Department of Psychological Sciences, Purdue University, 703 Third Street, West Lafayette, IN 47906, USA.
Psychon Bull Rev. 2012 Dec;19(6):975-91. doi: 10.3758/s13423-012-0322-y.
Replication of empirical findings plays a fundamental role in science. Among experimental psychologists, successful replication enhances belief in a finding, while a failure to replicate is often interpreted to mean that one of the experiments is flawed. This view is wrong. Because experimental psychology uses statistics, empirical findings should appear with predictable probabilities.
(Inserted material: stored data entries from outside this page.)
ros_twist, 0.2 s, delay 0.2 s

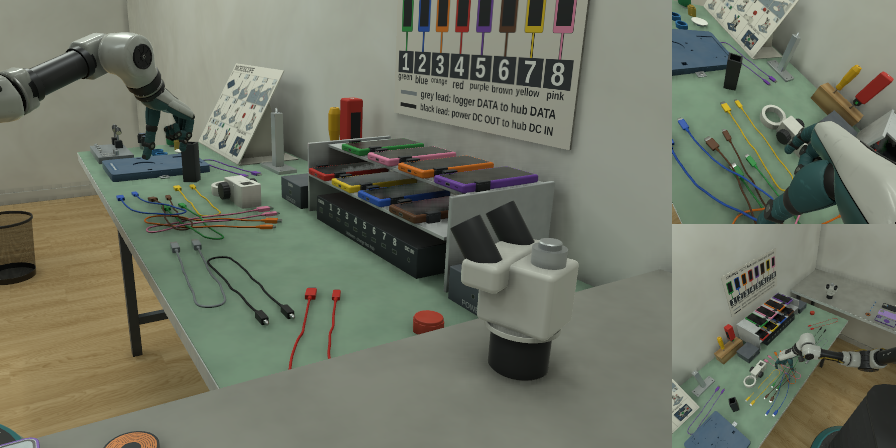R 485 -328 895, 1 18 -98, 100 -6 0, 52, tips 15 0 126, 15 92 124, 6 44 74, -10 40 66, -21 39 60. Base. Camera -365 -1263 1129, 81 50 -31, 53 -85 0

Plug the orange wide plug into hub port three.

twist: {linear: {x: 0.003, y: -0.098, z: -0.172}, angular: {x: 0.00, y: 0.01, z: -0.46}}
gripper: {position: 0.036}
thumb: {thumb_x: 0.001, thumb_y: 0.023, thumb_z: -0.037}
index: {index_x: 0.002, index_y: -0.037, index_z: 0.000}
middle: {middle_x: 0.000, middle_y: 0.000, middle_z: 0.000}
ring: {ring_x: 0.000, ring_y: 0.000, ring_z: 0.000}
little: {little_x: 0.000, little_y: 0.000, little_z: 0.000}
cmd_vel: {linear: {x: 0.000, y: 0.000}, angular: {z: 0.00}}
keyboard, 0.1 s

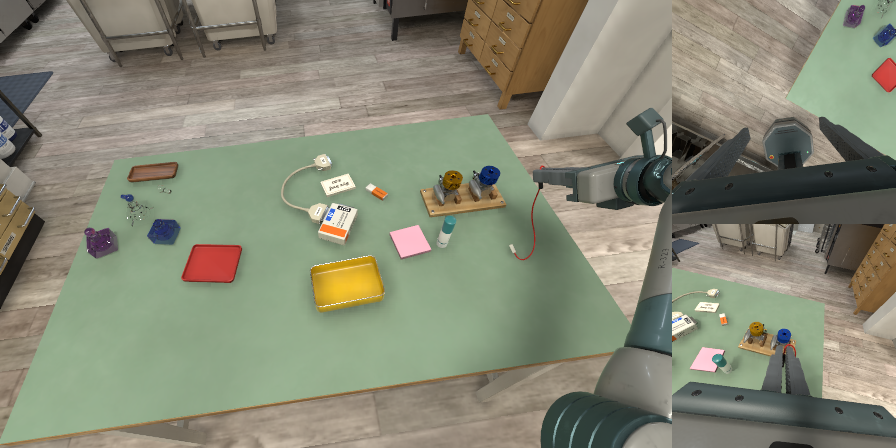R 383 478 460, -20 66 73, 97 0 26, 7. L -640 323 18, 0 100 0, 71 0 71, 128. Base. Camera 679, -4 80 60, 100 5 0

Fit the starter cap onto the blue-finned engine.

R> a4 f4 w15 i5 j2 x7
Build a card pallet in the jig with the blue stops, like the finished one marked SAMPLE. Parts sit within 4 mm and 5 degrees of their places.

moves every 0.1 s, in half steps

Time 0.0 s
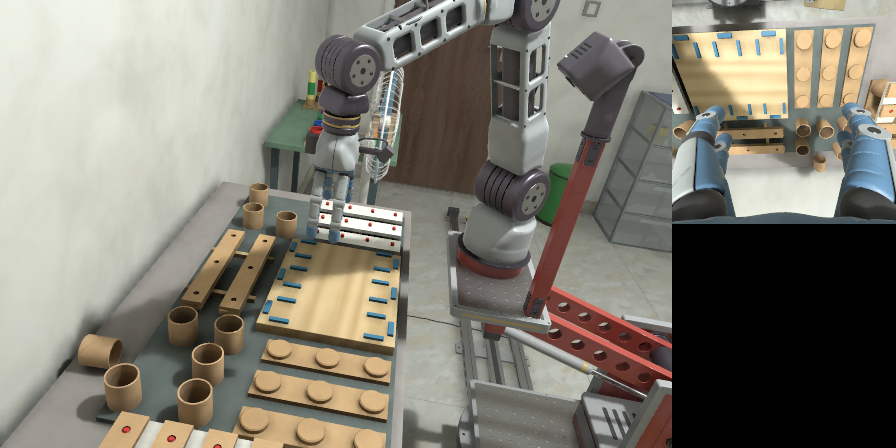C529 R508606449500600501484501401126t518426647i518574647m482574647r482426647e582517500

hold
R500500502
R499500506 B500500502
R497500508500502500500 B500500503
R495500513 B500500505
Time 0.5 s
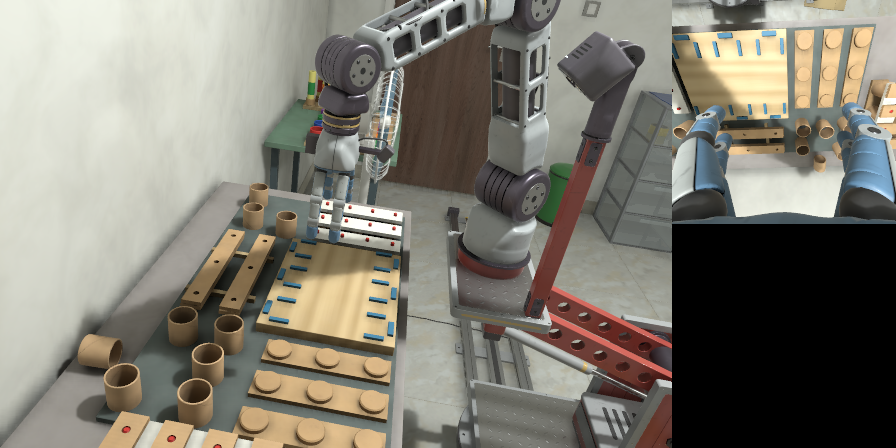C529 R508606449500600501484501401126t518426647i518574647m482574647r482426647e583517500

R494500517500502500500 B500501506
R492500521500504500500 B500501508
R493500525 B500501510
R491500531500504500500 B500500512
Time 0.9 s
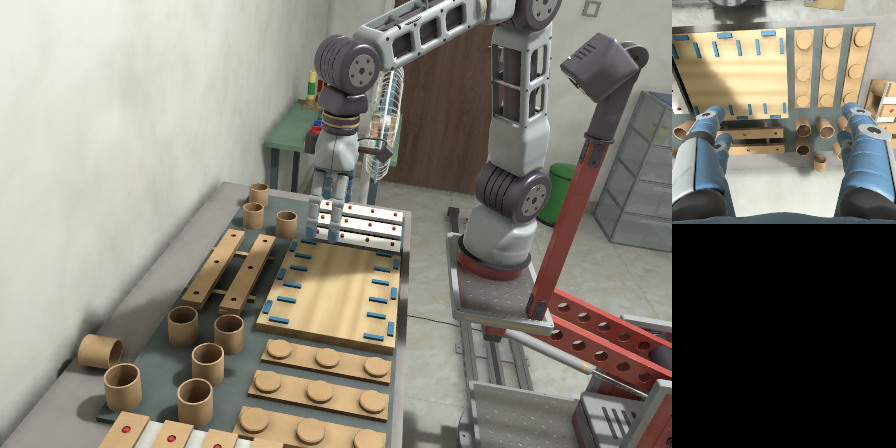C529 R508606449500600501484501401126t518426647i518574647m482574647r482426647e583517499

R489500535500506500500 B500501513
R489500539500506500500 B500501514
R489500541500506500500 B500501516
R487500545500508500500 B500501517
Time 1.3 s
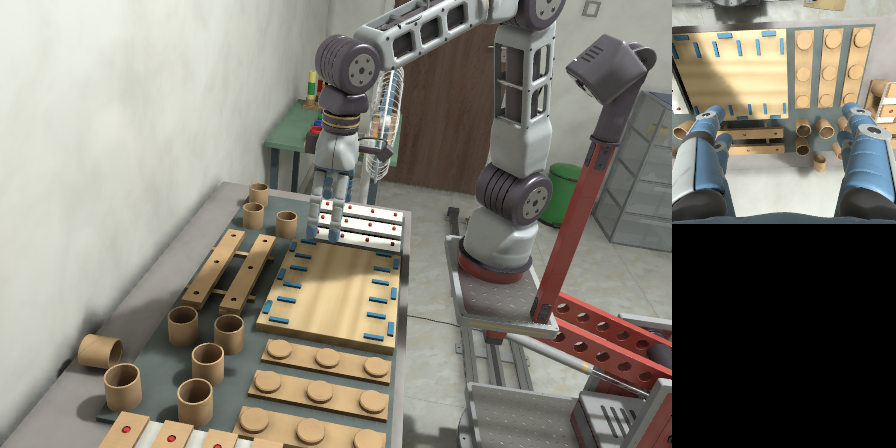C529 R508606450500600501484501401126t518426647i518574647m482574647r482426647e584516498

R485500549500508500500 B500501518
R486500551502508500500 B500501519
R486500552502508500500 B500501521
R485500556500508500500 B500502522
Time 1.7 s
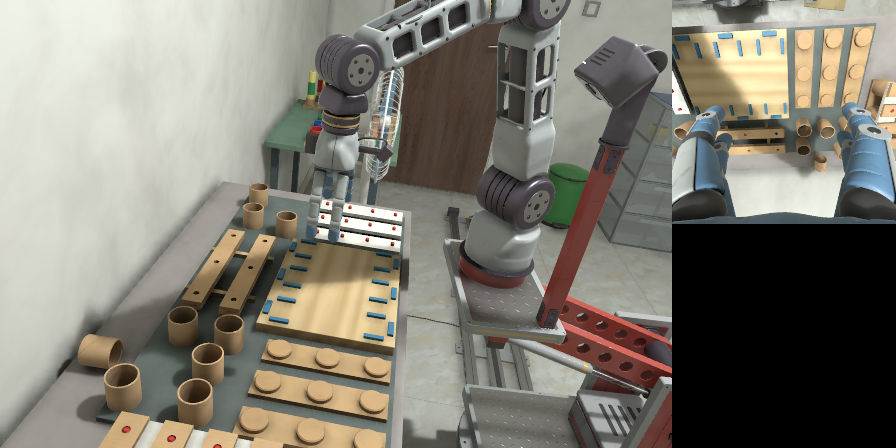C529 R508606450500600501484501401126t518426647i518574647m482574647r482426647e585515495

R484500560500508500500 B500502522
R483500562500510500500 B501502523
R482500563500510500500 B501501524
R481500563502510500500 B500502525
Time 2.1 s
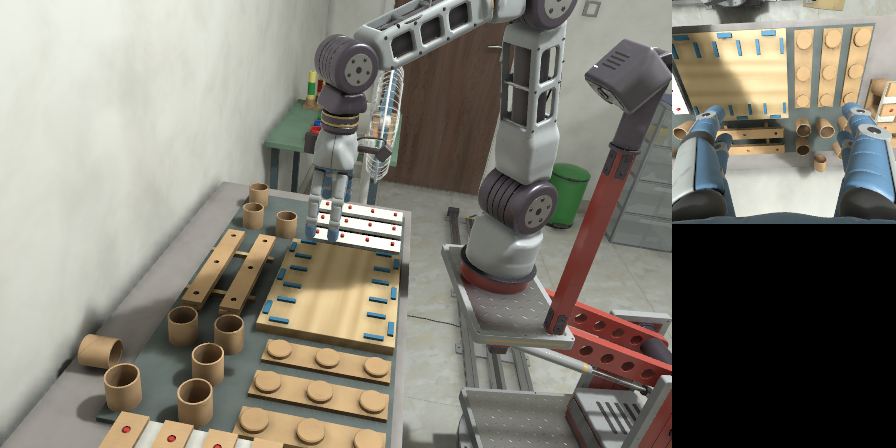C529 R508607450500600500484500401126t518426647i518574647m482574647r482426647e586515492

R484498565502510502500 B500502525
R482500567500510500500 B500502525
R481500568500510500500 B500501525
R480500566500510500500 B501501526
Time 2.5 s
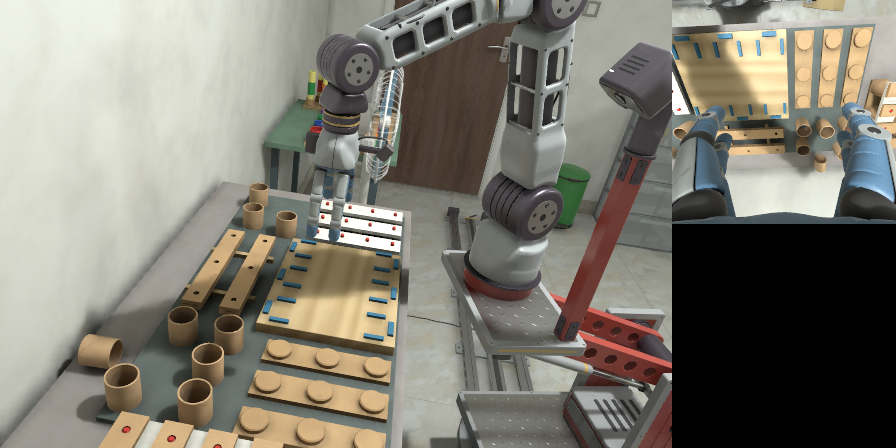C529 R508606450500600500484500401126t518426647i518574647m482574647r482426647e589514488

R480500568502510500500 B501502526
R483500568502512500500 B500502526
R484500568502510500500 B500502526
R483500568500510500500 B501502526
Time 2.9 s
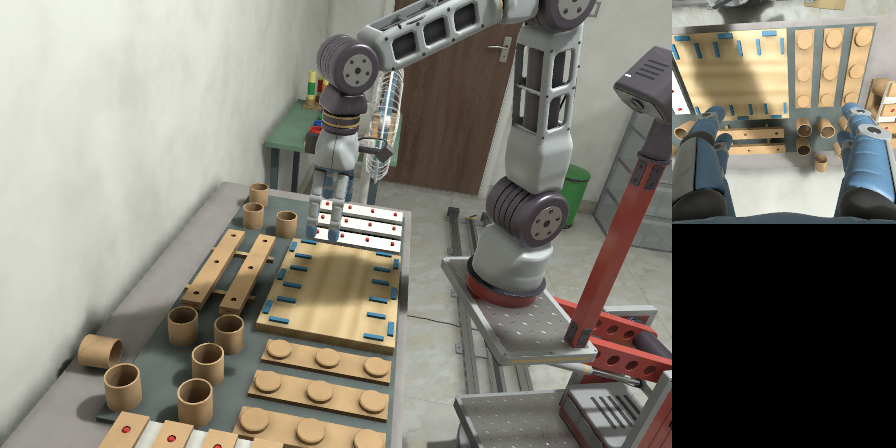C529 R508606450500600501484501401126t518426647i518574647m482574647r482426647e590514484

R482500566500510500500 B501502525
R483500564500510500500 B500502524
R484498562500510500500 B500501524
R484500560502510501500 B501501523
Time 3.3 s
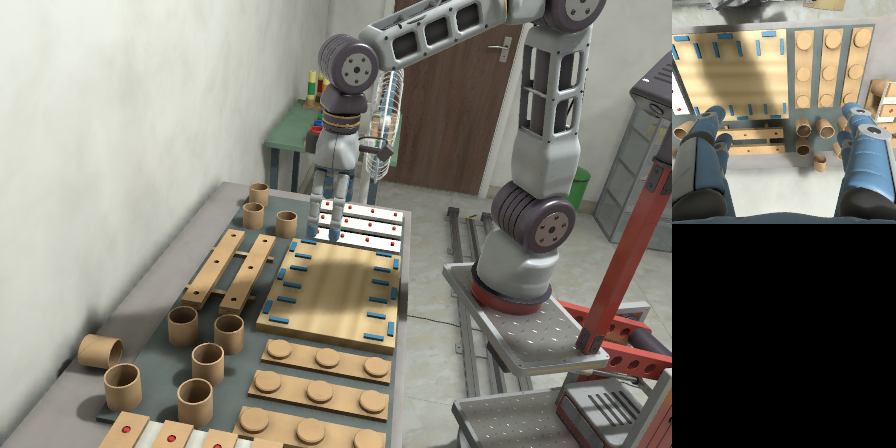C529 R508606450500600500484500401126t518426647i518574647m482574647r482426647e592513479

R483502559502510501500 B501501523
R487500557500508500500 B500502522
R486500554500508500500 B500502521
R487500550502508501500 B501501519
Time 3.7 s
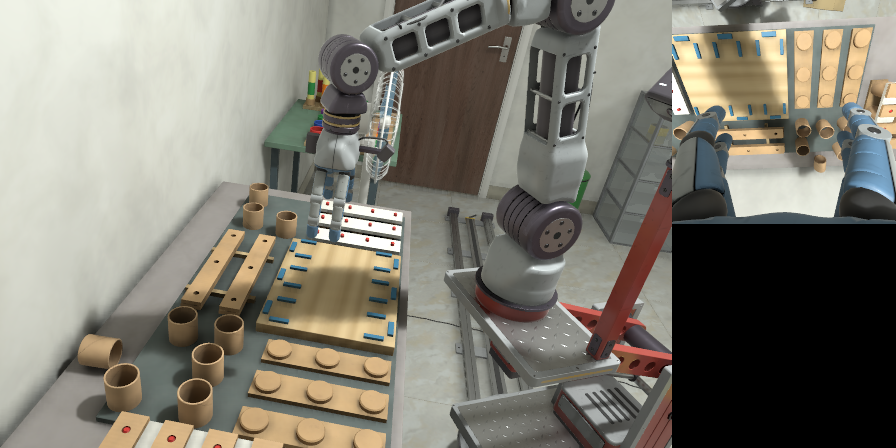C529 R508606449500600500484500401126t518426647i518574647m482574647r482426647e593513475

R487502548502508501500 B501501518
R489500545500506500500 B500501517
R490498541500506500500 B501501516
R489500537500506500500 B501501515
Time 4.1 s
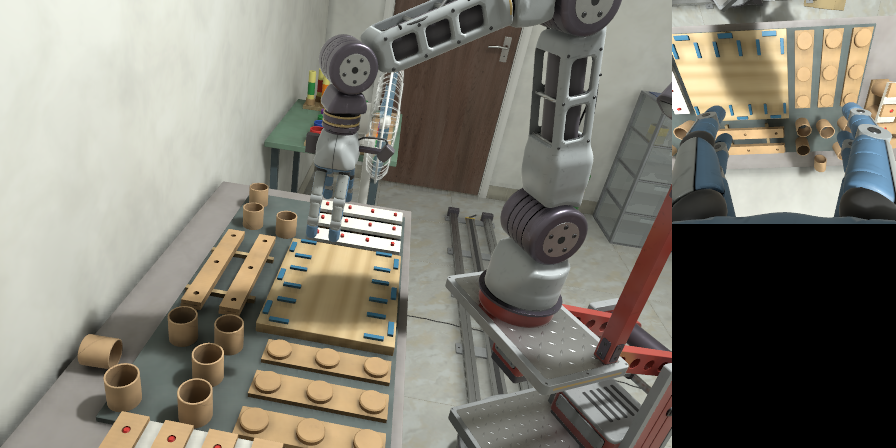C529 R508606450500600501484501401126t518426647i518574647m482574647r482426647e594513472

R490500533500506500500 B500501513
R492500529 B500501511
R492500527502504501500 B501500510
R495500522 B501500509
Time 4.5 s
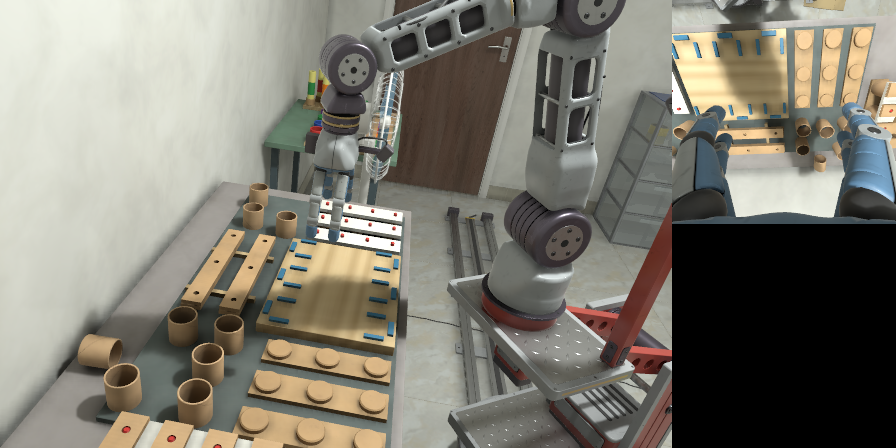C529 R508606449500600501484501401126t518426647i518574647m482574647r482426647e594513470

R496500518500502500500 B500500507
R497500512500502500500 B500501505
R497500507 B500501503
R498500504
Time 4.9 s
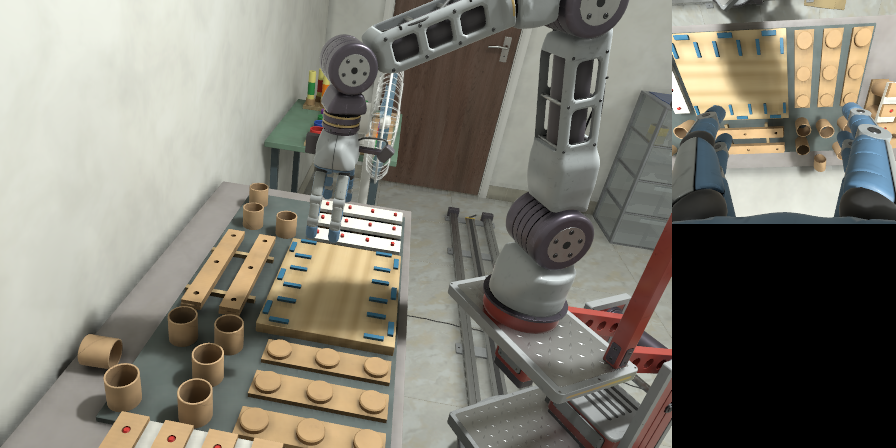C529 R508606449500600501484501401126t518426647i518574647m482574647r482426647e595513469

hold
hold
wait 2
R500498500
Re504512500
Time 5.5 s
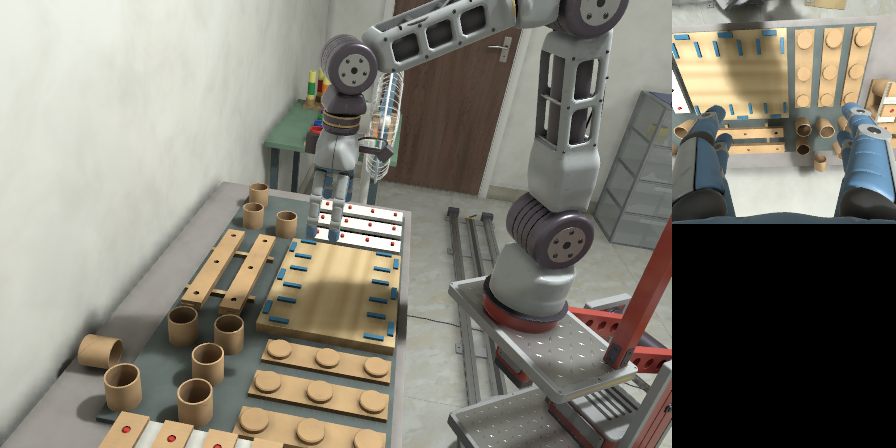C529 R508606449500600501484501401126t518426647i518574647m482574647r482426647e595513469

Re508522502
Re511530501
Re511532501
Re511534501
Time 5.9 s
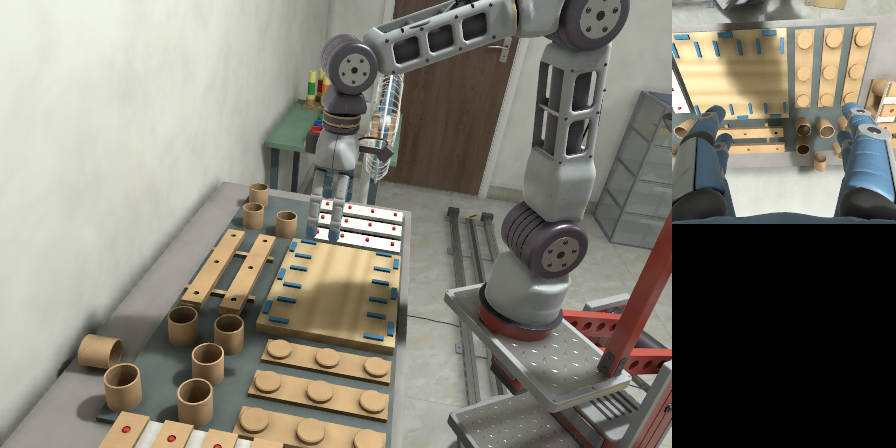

In a misguided effort to demonstrate successful replication of empirical findings and avoid failures to replicate, experimental psychologists sometimes report too many positive results. Rather than strengthen confidence in an effect, too much successful replication actually indicates publication bias, which invalidates entire sets of experimental findings. Researchers cannot judge the validity of a set of biased experiments because the experiment set may consist entirely of type I errors. This article shows how an investigation of the effect sizes from reported experiments can test for publication bias by looking for too much successful replication. Simulated experiments demonstrate that the publication bias test is able to discriminate biased experiment sets from unbiased experiment sets, but it is conservative about reporting bias. The test is then applied to several studies of prominent phenomena that highlight how publication bias contaminates some findings in experimental psychology. Additional simulated experiments demonstrate that using Bayesian methods of data analysis can reduce (and in some cases, eliminate) the occurrence of publication bias. Such methods should be part of a systematic process to remove publication bias from experimental psychology and reinstate the important role of replication as a final arbiter of scientific findings.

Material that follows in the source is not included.